NO NO NO!
You don't need to send ALL the information after split
JUST the differences
each hub server saves the splittime timestamp, so only records after that timestamp need to be synced


This means you need a caching system. You need to keep track of which records have been sent to which server. This means increased memory usage and processor time. A linked list would need to be kept as a member of each record. This linked list would then have to contain a string to all server's it as been sent to (need a string, not a pointer because if the server is split presumably no server record exists). This means that each database entry (memo, nickname, channel) has to have the additional memory usage of (8+name_len)*N

where name_len is the length of the name of the server, and N is the number of servers. So lets take an average servername, say name.mynet.com. Length is 15 (14 letters + the NULL byte). Average network has about 10 servers. This means that approximately 230bytes of memory would have to be allocated for each record. Now like I said on my network we have 5000 registered users, and 1400 channels. So doing the math, 230*5000 + 230*1400 = 1472000 bytes of memory. Thats 1.4MB of memory being used.
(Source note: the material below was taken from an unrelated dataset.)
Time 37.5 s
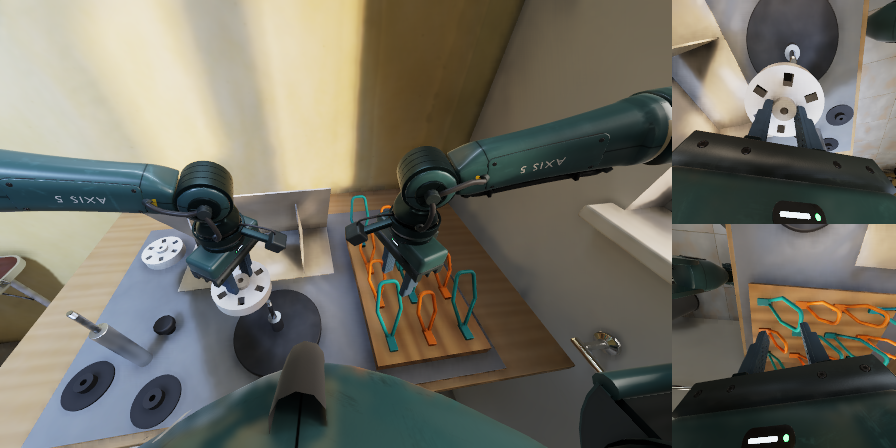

Now keep in mind though, this is on my 1500 user network. Assuming those numbers are proportional to the size, if I had say 15000 users, that would mean I'd have 50000 registered nicks and 14000 channels. So doing the math again, 230*50000 + 230*14000 = 14.04MB. Now lets go on the scale of the "top 3" since the original posts were talking about that. If we have 150000 users, we'd have 500000 nicks and 140000 channels. So 230*500000 + 230*140000 = 140.38MB. And that isn't even taking into account the fact that there are other things services keeps track of such as memos, (possibly bots), akills, etc. So on a network the size of Quakenet, each server would be using approximately 200MB of ram just to store the services information, then you have to remember it also has to store regular user info. Yes running services on a single server will use about 200MB as well, but that can be taken into account. In that setup you need 1 machine with a lot of ram, in a distributed situation, all systems need it.